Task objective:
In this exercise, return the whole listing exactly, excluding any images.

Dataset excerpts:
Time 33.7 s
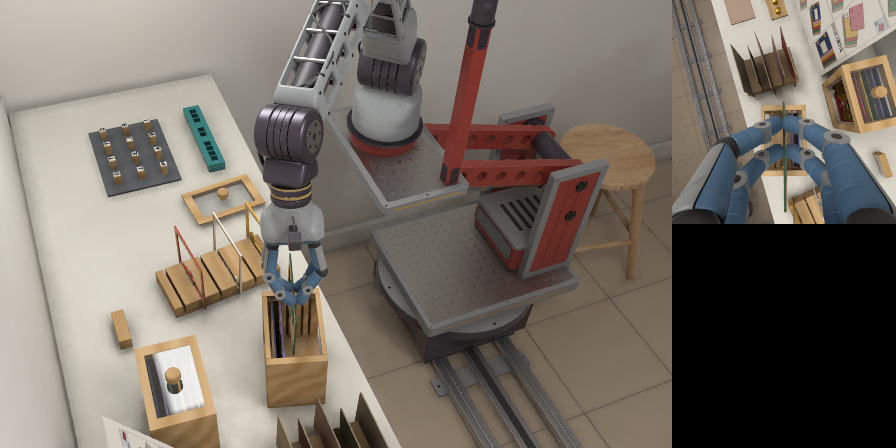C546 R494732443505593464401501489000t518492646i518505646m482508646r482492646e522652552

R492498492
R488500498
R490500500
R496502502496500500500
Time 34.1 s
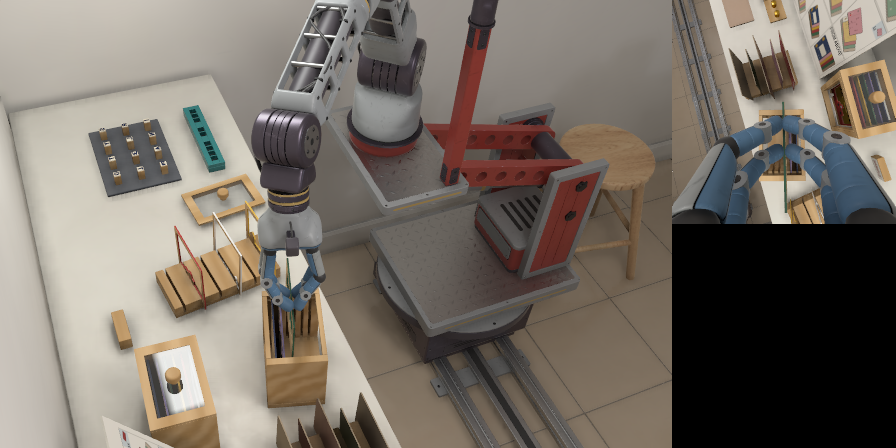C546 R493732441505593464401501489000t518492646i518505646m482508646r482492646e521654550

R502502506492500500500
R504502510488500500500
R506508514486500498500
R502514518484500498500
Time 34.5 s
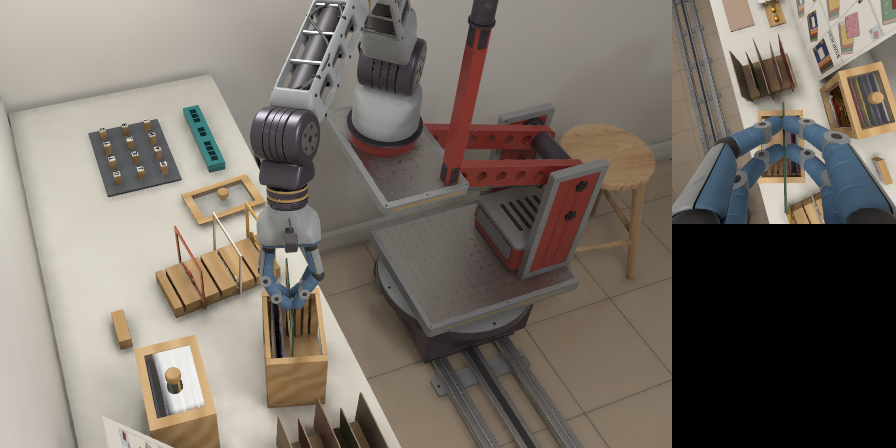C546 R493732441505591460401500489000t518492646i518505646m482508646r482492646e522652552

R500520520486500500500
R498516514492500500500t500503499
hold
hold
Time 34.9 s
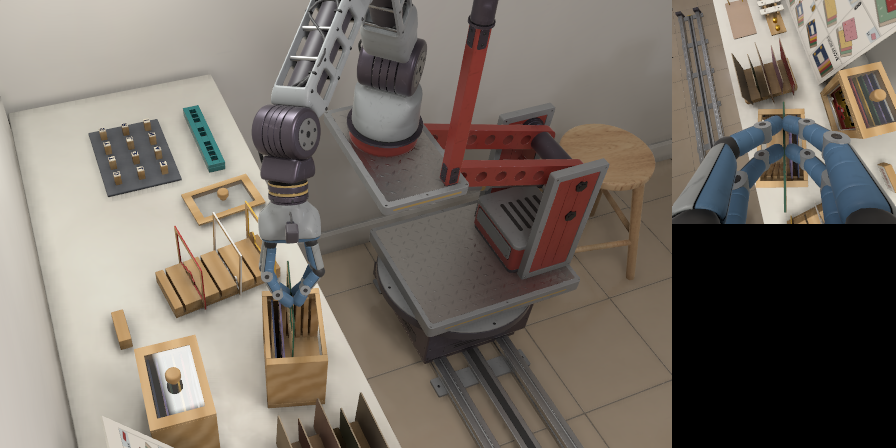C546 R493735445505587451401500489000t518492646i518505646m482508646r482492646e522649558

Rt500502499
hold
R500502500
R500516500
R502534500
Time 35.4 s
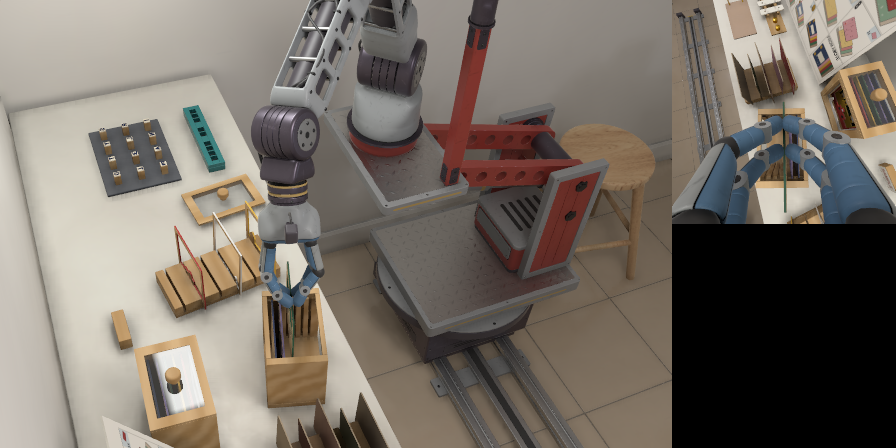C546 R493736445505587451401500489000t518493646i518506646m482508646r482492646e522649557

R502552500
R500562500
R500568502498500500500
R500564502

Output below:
Time 33.7 s
C546 R494732443505593464401501489000t518492646i518505646m482508646r482492646e522652552

R492498492
R488500498
R490500500
R496502502496500500500
Time 34.1 s
C546 R493732441505593464401501489000t518492646i518505646m482508646r482492646e521654550

R502502506492500500500
R504502510488500500500
R506508514486500498500
R502514518484500498500
Time 34.5 s
C546 R493732441505591460401500489000t518492646i518505646m482508646r482492646e522652552

R500520520486500500500
R498516514492500500500t500503499
hold
hold
Time 34.9 s
C546 R493735445505587451401500489000t518492646i518505646m482508646r482492646e522649558

Rt500502499
hold
R500502500
R500516500
R502534500
Time 35.4 s
C546 R493736445505587451401500489000t518493646i518506646m482508646r482492646e522649557

R502552500
R500562500
R500568502498500500500
R500564502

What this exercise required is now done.